AI / LLM Integration
Composing LLM apps: free-recall review
Retrieval beats re-reading. For each prompt, reconstruct a full answer from memory — across the whole track, not one layer — before you open the model answer. The effort of recall is what makes the seam-level reasoning stick.
Reconstruct the track’s spine: how caching, RAG, streaming, tool calls, agent loops, and evals compose — and where each pair of correct layers breaks at the seam.
- 01Why can a RAG-backed assistant with a long static system prompt still see near-zero cache hit rate in prod, and how do you fix it?
- 02Why is a streamed turn a state machine rather than a token pipe, and what happens if you ignore that?
- 03Why are token-budget alerts not the same as budget enforcement for an agent, and what does enforcement look like?
- 04Why does a green offline eval suite still let a retrieval regression ship, and how do you close the gap?
- 05State the 'bug lives in the seam' thesis and how it changes how you debug a composed LLM app.
- 06Walk the order you'd debug a composed assistant whose cost tripled and answers feel slower after shipping.

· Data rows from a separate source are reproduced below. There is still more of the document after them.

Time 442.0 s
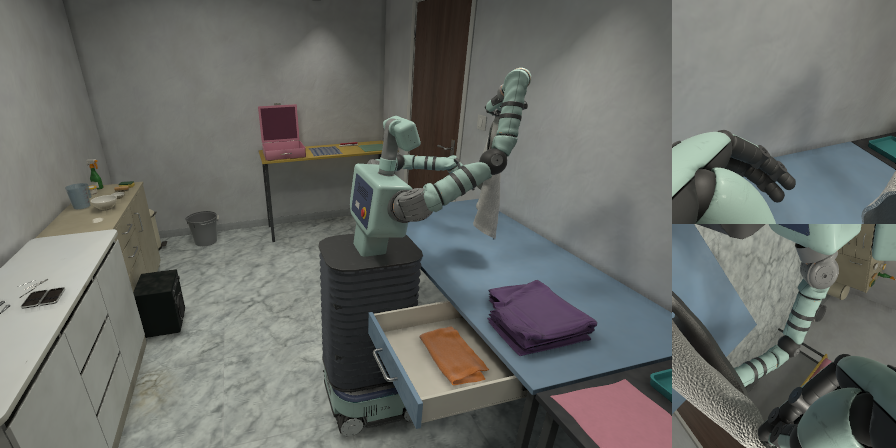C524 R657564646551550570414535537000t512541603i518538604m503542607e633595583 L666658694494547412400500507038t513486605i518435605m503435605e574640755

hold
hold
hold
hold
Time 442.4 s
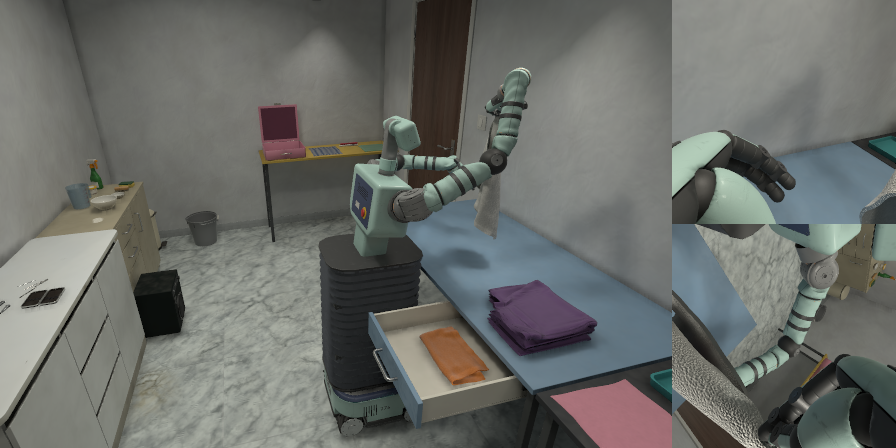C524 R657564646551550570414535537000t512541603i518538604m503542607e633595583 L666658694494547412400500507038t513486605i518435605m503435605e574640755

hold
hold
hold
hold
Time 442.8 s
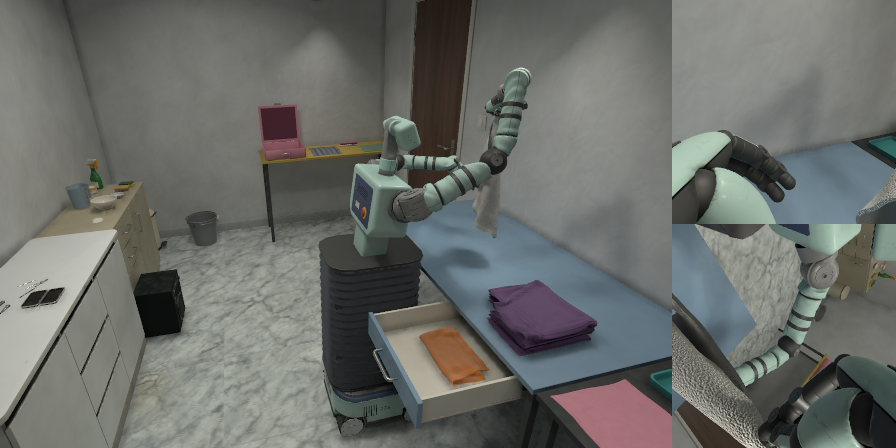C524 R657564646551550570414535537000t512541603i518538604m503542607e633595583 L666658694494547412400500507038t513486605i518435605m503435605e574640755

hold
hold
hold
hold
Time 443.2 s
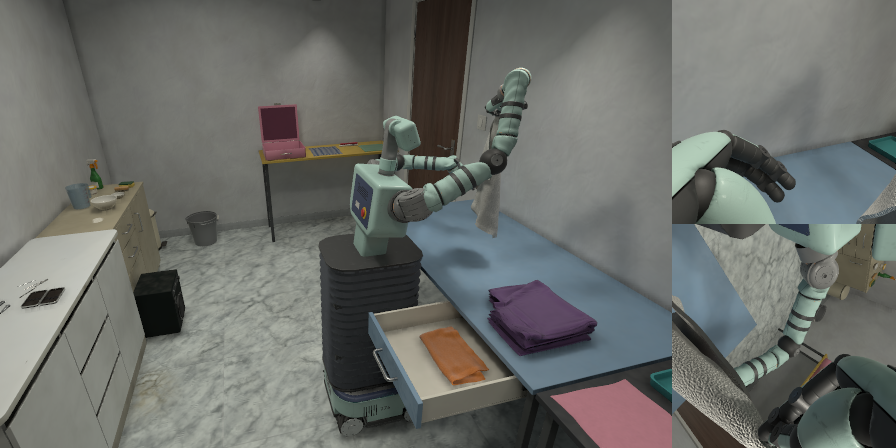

If you could reconstruct each answer from memory, you hold the track’s spine: caching is a byte-for-byte prefix match, so dynamic RAG context belongs after the breakpoint; the stream is a state machine where tool_use is a transition and every id must be paired; agent loops need enforced step/dollar caps, not alerts; evals must run the live retrieval path or retrieval regressions ship green. And the meta-lesson over all of it: the bug lives in the seam — trace one real request end to end and model the whole flow.